All the components of the scheme, including the provision of irretrievable cash contributions to the Trustee must be carried out so that the scheme can operate as intended. The provision of money to the Trustee necessarily allows the scheme to proceed. Consequently, the provision of money by Company A to the EST is considered to be for the purpose of enabling the participating employees, indirectly as part of the employee share scheme, to acquire the ESS interests.
Where Company A provides irretrievable contributions before a Participant acquires the relevant ESS interests, then section 83A-210 will apply to determine the timing of a deduction for the irretrievable contributions under section 8-1.
In this instance, the irretrievable contribution will only be deductible to Company A in the income year when the relevant ESS interests in Company A are acquired by the Participants where this is a different income year from that in which Company A makes the irretrievable contribution.

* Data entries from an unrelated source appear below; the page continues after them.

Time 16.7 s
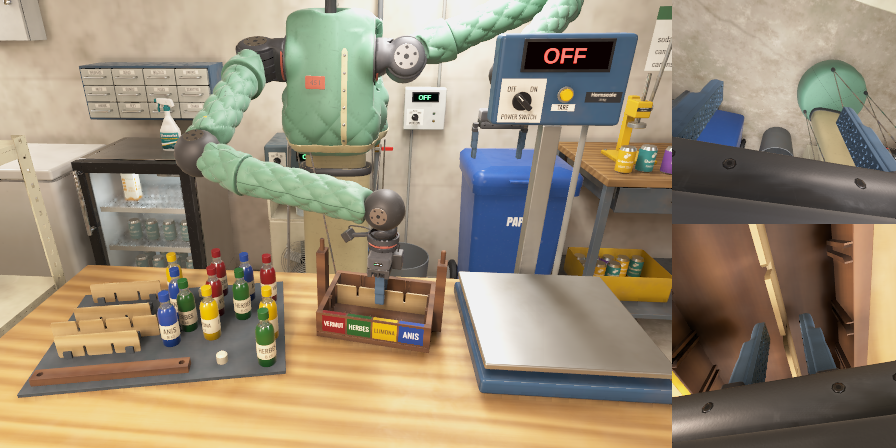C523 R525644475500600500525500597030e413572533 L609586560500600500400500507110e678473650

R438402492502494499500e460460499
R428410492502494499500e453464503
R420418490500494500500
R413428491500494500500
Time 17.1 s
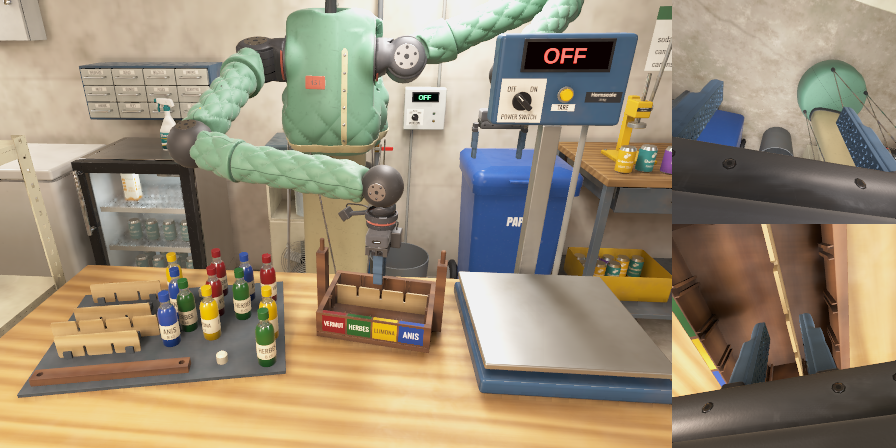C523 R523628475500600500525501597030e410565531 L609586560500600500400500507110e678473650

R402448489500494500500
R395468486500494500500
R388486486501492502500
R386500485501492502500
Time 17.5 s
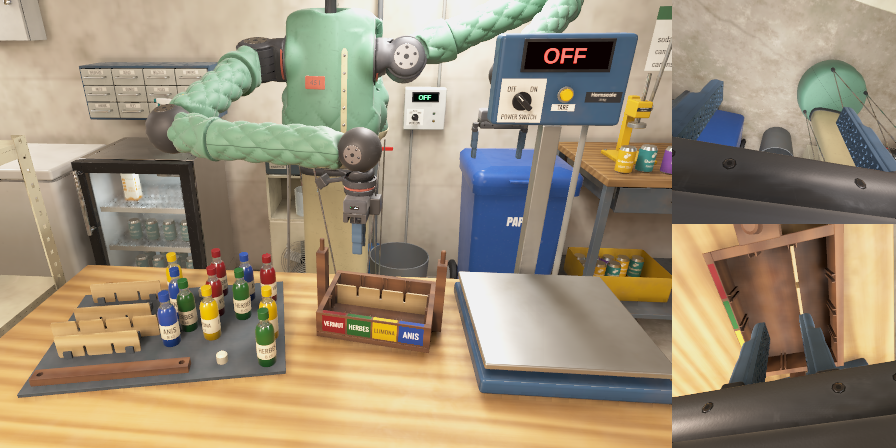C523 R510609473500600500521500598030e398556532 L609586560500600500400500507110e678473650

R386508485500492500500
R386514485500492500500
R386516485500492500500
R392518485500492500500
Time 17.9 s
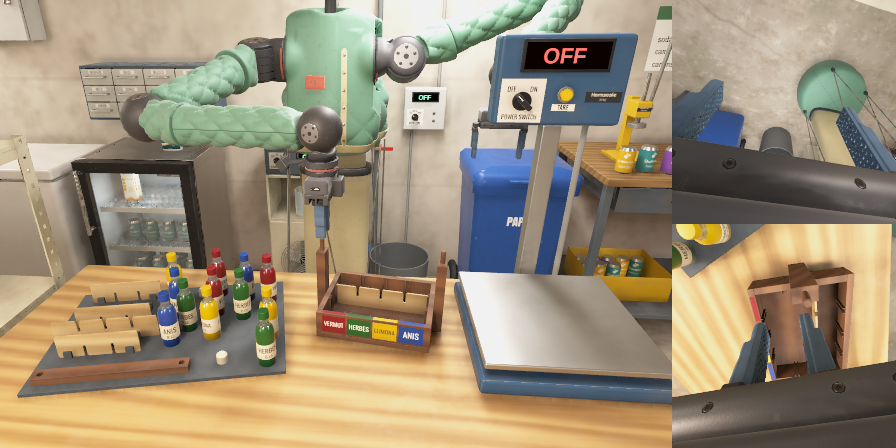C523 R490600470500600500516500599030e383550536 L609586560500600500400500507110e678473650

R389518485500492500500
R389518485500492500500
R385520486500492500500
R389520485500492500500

This is consistent with the ATO view expressed in ATO Interpretative Decision ATO ID 2010/103 Income Tax- Employee share scheme: timing of deduction for money provided to the trustee of an employee share trust.
Indeterminate rights
Section 83A-340 of the ITAA 1997 provides that where you acquire a beneficial interest in a right that later becomes a right to acquire a beneficial interest in a share, Division 83A of the ITAA 1997 will apply as if the right had always been a right to acquire a beneficial interest in the share. In order for section 83A-340 of the ITAA 1997 to apply:
● The right acquired must be capable of becoming a right to acquire a beneficial interest in a share, and
● The right must in fact become a right to acquire a beneficial interest in a share.
Performance Rights acquired under the PR are indeterminate rights for the purposes of section 83A-340 of the ITAA 1997. This is because the possibility exists to either deliver a Company A share or make a payment of a cash equivalent to satisfy the Performance Right. Performance Rights may be settled in cash where Board has made a determination in relation to good leaver provisions or in cases of early testing on change of control events.
In this circumstance, the Performance Right is not a right to acquire a beneficial interest in a share unless and until the time when the Board determines the Performance Rights will be satisfied by the provision of Company A shares.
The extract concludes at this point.